Failure Modes of Deep Multi-Agent RL in Asynchronous Pricing: Reproducible Triggers, Trace Diagnostics, and a Partial Fix

We study two reproducible failure modes of deep multi-agent reinforcement learning in continuous-time pricing markets: (i) tacit cartel formation between competing DDPG agents, and (ii) actor--critic instability at high event rates.

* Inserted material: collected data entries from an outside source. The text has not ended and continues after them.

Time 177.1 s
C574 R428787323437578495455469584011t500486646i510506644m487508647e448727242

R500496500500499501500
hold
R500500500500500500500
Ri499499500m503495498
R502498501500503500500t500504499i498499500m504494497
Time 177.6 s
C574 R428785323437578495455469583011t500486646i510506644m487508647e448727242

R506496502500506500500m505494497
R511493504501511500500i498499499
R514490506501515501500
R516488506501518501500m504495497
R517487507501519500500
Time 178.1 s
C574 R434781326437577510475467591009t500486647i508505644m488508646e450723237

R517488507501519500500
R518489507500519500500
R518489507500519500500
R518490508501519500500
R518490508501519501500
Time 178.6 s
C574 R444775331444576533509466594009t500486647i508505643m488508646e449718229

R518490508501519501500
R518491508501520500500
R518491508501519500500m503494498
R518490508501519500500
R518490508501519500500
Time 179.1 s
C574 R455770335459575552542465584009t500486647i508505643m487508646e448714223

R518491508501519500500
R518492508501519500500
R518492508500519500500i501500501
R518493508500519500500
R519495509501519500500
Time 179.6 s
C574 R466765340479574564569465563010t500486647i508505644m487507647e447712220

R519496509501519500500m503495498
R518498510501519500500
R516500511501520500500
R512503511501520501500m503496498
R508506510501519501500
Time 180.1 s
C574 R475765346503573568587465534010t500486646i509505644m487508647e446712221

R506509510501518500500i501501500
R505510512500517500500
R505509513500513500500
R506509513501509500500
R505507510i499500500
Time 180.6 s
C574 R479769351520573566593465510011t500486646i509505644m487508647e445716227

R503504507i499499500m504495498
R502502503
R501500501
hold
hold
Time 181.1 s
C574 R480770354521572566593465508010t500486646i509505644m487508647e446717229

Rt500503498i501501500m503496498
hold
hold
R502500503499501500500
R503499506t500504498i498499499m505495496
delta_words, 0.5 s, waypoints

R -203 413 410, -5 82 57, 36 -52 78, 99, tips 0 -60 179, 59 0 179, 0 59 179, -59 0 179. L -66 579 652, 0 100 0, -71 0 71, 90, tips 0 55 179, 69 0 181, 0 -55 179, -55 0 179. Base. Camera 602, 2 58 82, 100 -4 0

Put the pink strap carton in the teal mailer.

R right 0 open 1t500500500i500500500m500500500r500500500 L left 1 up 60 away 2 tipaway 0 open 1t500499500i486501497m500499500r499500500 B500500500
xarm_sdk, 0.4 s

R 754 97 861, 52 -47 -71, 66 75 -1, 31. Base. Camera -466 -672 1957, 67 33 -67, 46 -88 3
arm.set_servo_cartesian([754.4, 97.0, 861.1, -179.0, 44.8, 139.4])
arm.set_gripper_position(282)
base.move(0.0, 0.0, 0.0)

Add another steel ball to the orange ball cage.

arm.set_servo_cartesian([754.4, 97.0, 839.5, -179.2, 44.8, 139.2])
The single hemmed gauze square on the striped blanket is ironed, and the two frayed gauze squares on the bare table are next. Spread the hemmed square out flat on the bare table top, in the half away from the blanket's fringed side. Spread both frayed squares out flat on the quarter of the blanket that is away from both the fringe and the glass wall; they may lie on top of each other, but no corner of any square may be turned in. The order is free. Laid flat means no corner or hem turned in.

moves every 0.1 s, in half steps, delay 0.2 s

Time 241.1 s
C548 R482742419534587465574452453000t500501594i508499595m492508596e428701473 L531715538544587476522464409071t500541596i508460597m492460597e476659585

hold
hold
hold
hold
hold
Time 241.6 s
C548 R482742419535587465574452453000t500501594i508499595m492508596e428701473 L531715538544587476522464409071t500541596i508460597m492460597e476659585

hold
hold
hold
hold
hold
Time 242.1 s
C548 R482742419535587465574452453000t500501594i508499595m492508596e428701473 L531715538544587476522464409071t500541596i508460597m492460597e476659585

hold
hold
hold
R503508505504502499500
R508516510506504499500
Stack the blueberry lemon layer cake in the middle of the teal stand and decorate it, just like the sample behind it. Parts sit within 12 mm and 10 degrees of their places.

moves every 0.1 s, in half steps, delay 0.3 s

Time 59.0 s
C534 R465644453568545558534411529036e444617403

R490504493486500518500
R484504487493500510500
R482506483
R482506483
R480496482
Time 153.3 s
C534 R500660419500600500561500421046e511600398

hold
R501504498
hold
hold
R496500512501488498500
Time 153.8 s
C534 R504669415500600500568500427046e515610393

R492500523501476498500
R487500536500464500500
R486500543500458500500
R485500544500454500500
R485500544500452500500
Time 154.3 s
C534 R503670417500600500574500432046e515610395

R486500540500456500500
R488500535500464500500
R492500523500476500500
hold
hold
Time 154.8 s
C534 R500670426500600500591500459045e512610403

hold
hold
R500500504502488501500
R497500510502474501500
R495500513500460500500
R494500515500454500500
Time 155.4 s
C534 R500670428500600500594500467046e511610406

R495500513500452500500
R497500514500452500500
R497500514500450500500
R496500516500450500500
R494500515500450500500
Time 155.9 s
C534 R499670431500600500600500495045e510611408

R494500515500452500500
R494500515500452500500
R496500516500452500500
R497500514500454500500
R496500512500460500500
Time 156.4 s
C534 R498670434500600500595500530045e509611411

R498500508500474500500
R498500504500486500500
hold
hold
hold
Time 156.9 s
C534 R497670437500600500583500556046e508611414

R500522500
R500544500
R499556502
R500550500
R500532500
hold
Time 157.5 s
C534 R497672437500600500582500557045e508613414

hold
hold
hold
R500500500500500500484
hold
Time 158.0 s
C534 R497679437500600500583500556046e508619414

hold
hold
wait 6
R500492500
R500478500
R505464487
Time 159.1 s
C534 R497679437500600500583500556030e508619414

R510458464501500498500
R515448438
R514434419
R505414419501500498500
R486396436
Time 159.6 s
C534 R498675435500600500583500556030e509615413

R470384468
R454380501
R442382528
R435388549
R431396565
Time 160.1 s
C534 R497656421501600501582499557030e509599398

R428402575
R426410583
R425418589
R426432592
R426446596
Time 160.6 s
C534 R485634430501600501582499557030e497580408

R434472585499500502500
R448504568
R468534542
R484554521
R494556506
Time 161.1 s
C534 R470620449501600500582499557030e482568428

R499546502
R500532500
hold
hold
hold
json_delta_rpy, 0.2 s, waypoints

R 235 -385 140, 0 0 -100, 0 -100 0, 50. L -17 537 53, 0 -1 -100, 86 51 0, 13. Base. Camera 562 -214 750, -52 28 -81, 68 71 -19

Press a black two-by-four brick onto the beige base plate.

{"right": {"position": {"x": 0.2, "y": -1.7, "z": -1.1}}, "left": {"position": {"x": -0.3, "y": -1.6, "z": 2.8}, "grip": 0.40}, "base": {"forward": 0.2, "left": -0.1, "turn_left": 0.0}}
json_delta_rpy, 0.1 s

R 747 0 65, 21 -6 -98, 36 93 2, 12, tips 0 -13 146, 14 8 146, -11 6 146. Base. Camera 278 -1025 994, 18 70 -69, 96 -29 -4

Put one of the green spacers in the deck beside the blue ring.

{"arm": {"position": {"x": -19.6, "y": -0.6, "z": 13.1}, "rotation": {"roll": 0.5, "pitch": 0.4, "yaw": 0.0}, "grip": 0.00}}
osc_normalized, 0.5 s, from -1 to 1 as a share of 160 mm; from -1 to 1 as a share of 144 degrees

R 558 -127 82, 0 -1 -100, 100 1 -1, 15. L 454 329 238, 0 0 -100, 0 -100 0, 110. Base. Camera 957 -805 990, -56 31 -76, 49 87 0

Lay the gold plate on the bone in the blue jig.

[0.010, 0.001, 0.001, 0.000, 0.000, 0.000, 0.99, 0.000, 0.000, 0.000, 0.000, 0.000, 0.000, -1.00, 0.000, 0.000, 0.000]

We instantiate both inside a single CT-MARL benchmark (Poisson-clocked price updates, observation latency $δ$, interior-optimum logit demand), show that synchronous DDPG agents reliably trigger Failure Mode 1 with collusion index $Δ= 0.69 \pm 0.11$, and quantify a partial microstructure fix: asynchrony alone cuts collusion by 48\% and adding latency drives it to a minimum of $Δ= 0.28$. The fix has clearly documented costs: it is partial ($Δ$ remains supra-Bertrand), it is non-monotone in $δ$, and it does not survive Failure Mode 2, which emerges as DDPG critic divergence at $λ= 5$ and corrupts the phase-diagram cell at $(λ{=}5, δ{=}1)$. We accompany the scalar collusion index with trajectory-level trace diagnostics that expose the within-episode signalling collapse and the post-shock non-recovery.